Con todo, lo que quiero decir es que el gatillo fácil no es un problema que haya que adjudicar a tal o cual Policía, algo que se explica en el autoritarismo o la ira con la que ejercen su función. Tampoco me parece que al problema haya que acotarlo a la institución policial. Ni la teoría de la manzana podrida, ni la teoría del canasto podrido o corrompido alcanzan a explicar la violencia policial. 

No basta, entonces, con el reproche judicial a las acciones policiales, ni tampoco alcanza una nueva reforma policial (mejor capacitación, protocolización del uso de la fuerza letal y no letal y un sistema de controles externos). Se necesitan otras batallas culturales de largo aliento. Al mismo tiempo que se tramitan esos reproches y encaran esas reformas, hay que dar otras disputas políticas en el propio seno de la sociedad y su dirigencia. Es allí donde se cuece el huevo de la serpiente, donde fermenta el resentimiento que luego se deposita en el odio que polariza y fragmenta a la sociedad. 

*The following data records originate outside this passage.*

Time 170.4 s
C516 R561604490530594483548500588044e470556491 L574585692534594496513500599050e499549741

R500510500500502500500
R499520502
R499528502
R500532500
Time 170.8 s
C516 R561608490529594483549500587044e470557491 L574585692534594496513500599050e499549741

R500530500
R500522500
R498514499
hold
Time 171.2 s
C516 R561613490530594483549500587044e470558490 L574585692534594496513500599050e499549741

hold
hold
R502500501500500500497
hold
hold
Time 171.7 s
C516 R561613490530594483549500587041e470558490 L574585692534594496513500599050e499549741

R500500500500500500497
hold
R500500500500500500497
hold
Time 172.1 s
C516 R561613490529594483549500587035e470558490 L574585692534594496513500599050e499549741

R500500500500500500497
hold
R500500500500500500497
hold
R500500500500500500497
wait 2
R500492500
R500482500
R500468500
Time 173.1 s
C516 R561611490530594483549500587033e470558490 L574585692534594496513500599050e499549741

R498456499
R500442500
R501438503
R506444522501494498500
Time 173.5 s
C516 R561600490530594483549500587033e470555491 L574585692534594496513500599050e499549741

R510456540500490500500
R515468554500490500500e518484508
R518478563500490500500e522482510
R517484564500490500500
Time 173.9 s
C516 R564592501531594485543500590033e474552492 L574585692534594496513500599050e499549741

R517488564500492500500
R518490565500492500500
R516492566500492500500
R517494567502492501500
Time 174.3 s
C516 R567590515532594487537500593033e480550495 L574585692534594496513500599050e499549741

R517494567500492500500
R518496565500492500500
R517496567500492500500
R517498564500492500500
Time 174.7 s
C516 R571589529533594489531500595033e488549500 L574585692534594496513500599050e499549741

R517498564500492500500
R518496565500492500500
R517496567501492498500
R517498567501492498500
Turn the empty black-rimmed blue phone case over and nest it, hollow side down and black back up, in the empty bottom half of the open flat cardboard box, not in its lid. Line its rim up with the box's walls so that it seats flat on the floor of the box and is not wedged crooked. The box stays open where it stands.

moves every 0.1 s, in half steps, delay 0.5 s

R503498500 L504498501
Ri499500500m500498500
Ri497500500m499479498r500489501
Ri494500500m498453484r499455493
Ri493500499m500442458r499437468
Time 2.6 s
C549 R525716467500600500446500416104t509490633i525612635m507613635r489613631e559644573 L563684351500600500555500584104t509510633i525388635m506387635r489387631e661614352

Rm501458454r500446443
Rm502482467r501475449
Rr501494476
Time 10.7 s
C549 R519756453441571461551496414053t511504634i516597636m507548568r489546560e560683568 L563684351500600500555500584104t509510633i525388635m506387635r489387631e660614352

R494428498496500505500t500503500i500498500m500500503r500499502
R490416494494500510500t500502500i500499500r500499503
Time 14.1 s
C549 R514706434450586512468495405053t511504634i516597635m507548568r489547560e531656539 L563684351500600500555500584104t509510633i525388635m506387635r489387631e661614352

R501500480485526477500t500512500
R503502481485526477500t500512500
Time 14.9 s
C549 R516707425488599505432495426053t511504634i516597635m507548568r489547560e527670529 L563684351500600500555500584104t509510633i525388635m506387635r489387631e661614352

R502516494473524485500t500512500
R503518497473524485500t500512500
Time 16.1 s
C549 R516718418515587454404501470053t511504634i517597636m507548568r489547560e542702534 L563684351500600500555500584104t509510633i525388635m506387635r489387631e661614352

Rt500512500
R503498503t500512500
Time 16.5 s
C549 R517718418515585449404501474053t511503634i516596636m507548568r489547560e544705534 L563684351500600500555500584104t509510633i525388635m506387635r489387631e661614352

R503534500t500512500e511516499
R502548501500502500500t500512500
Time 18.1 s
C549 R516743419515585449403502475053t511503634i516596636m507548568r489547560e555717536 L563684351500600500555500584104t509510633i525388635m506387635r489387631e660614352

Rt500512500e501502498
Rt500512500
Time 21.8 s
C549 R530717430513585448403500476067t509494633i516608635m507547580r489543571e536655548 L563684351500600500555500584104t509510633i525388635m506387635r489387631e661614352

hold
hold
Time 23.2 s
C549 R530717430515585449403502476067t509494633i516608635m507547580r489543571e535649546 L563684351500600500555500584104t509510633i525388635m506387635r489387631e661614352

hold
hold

Un odio que vuelve matables, merecedores de la muerte, a determinados grupos de personas por el sólo hecho de participar de determinado perfil cultural. Un odio que, tarde o temprano, pide catarsis: querrá liquidar sus cuentas y saldrá de caza. 


*Esteban Rodríguez Alzueta es docente e investigador de la Universidad Nacional de Quilmes. Director del Laboratorio de Estudios Sociales y Culturales y de la revista Cuestiones Criminales. Además, escribió, entre otros libros, Temor y control, La máquina de la inseguridad; Vecinocracia: olfato social y linchamientos; Yuta: el verdugueo policial desde la perspectiva juvenil; y Prudencialismo: el gobierno de la prevención.